In the above output the __version__ and __author__ variables are not special variables - as they are defined by the json file.

Classes

The point dictionary in the example json file will have been converted to the example.point class.

The classes which are created have all the properties you might expect - for instance as defined by the __doc__ and the __class__attributes__ dictionary in the json file we can define class data attributes (see Details for details)

>>> example.point._val1
1
>>> example.point._val2
2
>>> example.point.__doc__
'Example class built from json'

Creating Instances

There is nothing special about these classes, instances of these classes can be created in just the same way as other classes.

Instances which are created from these classes have the expected Instance data attributes with default values derived from the relevant entries in the json. Instance Data Attributes can be retrieved by name (as expected).

>>> inst = example.point()
>>> inst.x, inst.y, inst.colour
0, 0, [0, 0, 0]

Instance Initialiser

The class initialiser accepts both keyword and position arguments; if positional arguments are used the arguemnts appear in the order that they are defined within the JSON file.

>>> insta = classes.point(0, 1)
>>> insta.x, insta.y, insta.colour
0, 1, [0, 0, 0]

Arguments to the initializer can be keyword arguments too - using the same names in the json file.

>>> instb = classes.point(colour=[1,1,1])
>>> instb.x, instb.y, instb.colour
0, 0, [1, 1, 1]

Instance Data attributes are implemented as data descriptors, and so attributes are accessed using the normal dot syntax :

>>> insta.x = 23
>>> insta.x, insta.y, insta.colour
23, 0, [0,0,0]

See also

Constraints

It is possible to define constraint criteria for the Instance Data Attributes, by using a __constraints__ sub dictionary within the class definition - as an example :

{
    "point": {
        "x": 0,
        "y": 0,
        "__constraints__": {
            "x":{
                "type":"int",
                "min":-100,
                "max":100
                }
            }
    }
}

This would implement a definition of the x attribute on instances of the point class could only ever be set to an integer (or boolean), and must between -100 and 100 inclusive. The allowed criteria are type, min, max, read_only and not_none. The``type`` can be any one of list, str, int, float, dict or bool or the name of a class which is also defined in the JSOn file.
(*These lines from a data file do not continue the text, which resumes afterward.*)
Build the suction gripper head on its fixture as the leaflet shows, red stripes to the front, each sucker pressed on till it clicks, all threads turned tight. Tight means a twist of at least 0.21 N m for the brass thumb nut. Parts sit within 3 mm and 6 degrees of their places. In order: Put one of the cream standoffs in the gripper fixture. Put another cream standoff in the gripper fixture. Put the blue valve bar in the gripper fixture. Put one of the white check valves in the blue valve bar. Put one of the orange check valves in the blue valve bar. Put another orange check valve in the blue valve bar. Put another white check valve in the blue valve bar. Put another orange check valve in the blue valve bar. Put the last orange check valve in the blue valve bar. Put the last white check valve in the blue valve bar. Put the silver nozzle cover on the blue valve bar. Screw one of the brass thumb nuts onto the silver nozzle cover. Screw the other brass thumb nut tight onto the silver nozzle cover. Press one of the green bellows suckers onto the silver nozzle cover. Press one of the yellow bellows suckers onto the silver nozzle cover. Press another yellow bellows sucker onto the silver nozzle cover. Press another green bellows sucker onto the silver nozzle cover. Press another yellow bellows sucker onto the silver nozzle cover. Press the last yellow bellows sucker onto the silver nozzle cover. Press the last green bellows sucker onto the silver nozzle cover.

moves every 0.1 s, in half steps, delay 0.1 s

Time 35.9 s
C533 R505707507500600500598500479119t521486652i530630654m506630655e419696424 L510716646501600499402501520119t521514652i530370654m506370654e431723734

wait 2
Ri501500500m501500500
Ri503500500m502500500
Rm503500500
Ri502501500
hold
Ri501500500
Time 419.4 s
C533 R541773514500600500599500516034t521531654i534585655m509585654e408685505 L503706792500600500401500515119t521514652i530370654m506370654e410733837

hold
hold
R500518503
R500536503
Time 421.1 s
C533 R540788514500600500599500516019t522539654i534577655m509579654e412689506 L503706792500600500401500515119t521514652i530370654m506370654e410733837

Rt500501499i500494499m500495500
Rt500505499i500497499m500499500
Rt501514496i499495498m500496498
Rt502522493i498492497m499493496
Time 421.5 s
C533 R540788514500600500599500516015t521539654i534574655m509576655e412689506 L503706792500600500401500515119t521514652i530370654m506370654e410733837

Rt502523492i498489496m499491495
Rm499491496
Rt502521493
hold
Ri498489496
  • A type of float will allow both floats and integer values
  • A type of int will allow both integers and booleans values
  • A type of bool will only allow either True or False values
  • If the constraint of not_none is True, a ValueError will be raised if any attempt is made to assign a None value to the attribute which is not None. For lists and dictionaries an empty list or dict is not the same as a None value.
  • If the constraint of read_only is True, a ValueError will be raised if an attempt is made to assign the attribute (other than the assignment made during initialisation).
  • If an attempt is made to set an attribute to a value outside the range defined by min and max, a ValueError exception will be raised.
  • If an attempt is made to set an attribute to a value which does not match the type criteria, then a TypeError exception will be raised.
  • All criteria are optional - but an empty or missing constraints section has no effect (and specifically not_none, and read_only default to False when omitted)

Warning

You must ensure that the constraints for each instance attribute are self consistent, and don’t contradict the specified default value for that attribute. The constraints section is not validate at the time of import, but if the constraints are wrong, or non-consistent then there will be exceptions raised during instance initialisation or other attribute assignment.
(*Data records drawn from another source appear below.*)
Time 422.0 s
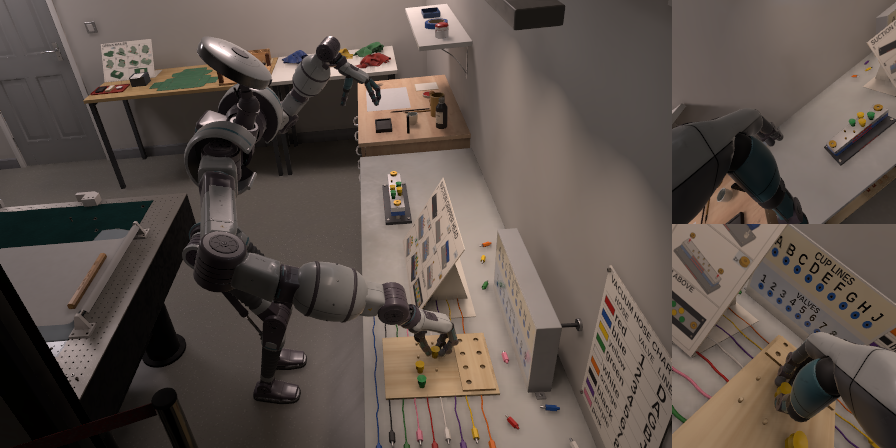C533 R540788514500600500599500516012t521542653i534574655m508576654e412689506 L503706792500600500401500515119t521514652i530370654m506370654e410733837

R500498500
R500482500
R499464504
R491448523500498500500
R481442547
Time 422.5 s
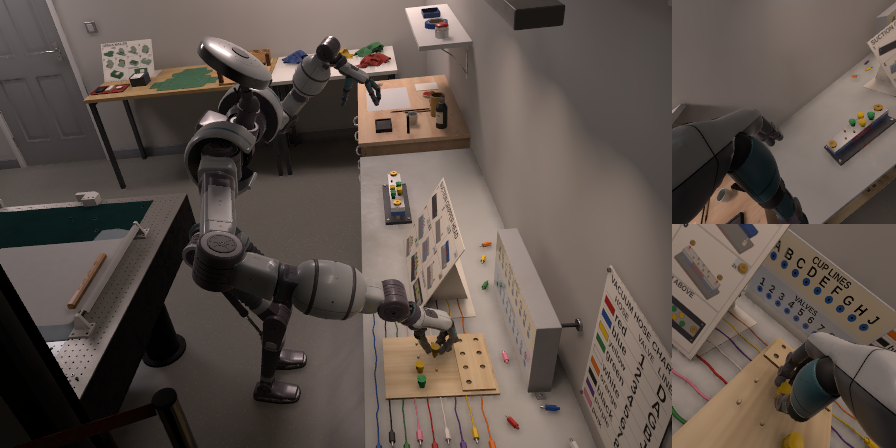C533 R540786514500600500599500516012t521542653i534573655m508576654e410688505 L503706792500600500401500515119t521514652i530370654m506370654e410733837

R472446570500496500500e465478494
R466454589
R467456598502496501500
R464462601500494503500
Constraints with Inheritance

when one class inherits from another, and both define constraints, then the constraints are applied in order (with the superclass constraints applied first, and so on through the list of subclasses). This has the effect that the most restrictive constraint will be applied.

As an example :

{
    "ClassA":{
            "a1":1,
        "__constraints__":{
                "a1":{
                    "min":-5,
                    "max":5
                    }
                }
            },
    "ClassB":{
        "__parent__":"classa",
        "a1":2,
        "__constraints__":{
                "a1":{
                    "min":-2,
                    "max":2
                    }
                }
            }
}

The JSON definition above is for two classes - ClassA and ClassB (which is a sub class of ClassA). On instances of ClassA the attribute a1 can be set to any value between -5 and 5, whereas on instances of ClassB the same attribute is restricted to values between -2 and 2.

A more interesting example can be generated by this JSON file :

{
    "Class1":{
            "x":1,
        "__constraints__":{
                "x":{
                    "min":0
                    }
                }
            },
    "Class2":{
        "__parent__":"classa",
        "x":2,
        "__constraints__":{
                "x":{
                    "max":6
                    }
                }
            }
}

The JSON definition above is for two classes - Class1 and Class2 (which is a sub class of Class1). On instances of Class1 of the attribute x can be set to any value greater or equal to zero, whereas on instances of ClassB the x is restricted to values between 0 and 6 inclusive (even though Class2 does not define a minimum constraint, the constraints defined on Class1 are also applied).

Extending constraints

The constraints system has been constructed to allow simple extensions. By subclassing the class, and creating a method on the subclass of _constrain_<attr_name>(value) you can add further constraints to the named attribute (e.g. to extend the constraints testing of the classes.point.x attribute, your code should sub class classes.point and implement a method _constrain_x(value)).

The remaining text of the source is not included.